The tracking of journalists reporting from the Valley is also said to have been increased. Urdu publications and the largest English daily Greater Kashmir was a particular point of focus.
Fayaz Kaloo, the owner of Greater Kashmir and its sister concern Kashmir Uzma, was questioned by the NIA for six days in July – less than a month before the government’s decision.
Earlier this week, Irfan Amin a Tral-based reporter with Greater Kashmir, is said to have been detained by security forces.
Stone-Pelters and Protestors
In the last one year, the security forces are also said to have prepared an area-wise list of young men and boys who had taken part in protests and stone-pelting in the past.
In the first week of August, Lieutenant General KJS Dhillon, the commander of 15th Corp, said that according to an ‘in-house analysis’ by security forces, “83 percent of the boys who picked up the gun in the past 18 months, have a history of stone-pelting,” as per a Greater Kashmir report.
In the last 10 days, several youths – many of them minors – are said to have been picked up by the security forces. The fact-finding team of activists Jean Dreze, Kavita Krishnan, Maimoona Mollah and others have also accused the security forces of detaining children.

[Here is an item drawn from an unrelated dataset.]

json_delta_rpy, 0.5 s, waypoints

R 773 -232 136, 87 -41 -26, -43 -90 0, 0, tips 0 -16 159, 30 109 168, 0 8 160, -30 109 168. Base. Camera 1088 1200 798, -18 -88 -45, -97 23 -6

They have documented a video of a child who claims to have been picked up by security forces and alleges that there were 10-12 other children with him.
The Big Picture
These are only parts of what seems to have been a much more complex exercise. What is clear is that the larger aim of the government has been to map out the Kashmiri society into different units and identify points of possible resistance.
Referring specifically to Srinagar, a report in The Caravan said, “The city had been parcelled out into small manageable blocks, cordoned off from all sides. The strategy was devised by either an American consultancy or Israeli army contractors, according to the security-analyst community grapevine. A huge team of officials from the National Technical Research Organisation, who were stationed at Srinagar’s Gupkar road and Church Lane, had set up a massive surveillance network, including drones.”
The report quotes a university professor as saying: “We have never seen anything like this... It has been smart and sophisticated. They have remapped the Srinagar roadmap for its residents in what seemed like a psychological drill.”
The big picture here is that the government seems to be viewing Kashmiris as a population that needs to be mapped out into manageable units and then controlled.
This is the thinking behind the massive crackdown in the Valley – the blocking of means of communication, detention of political leaders, curbs on the media and the large scale surveillance. The area-wise phasing out of the restrictions is also likely to be informed by the data gathered by the government.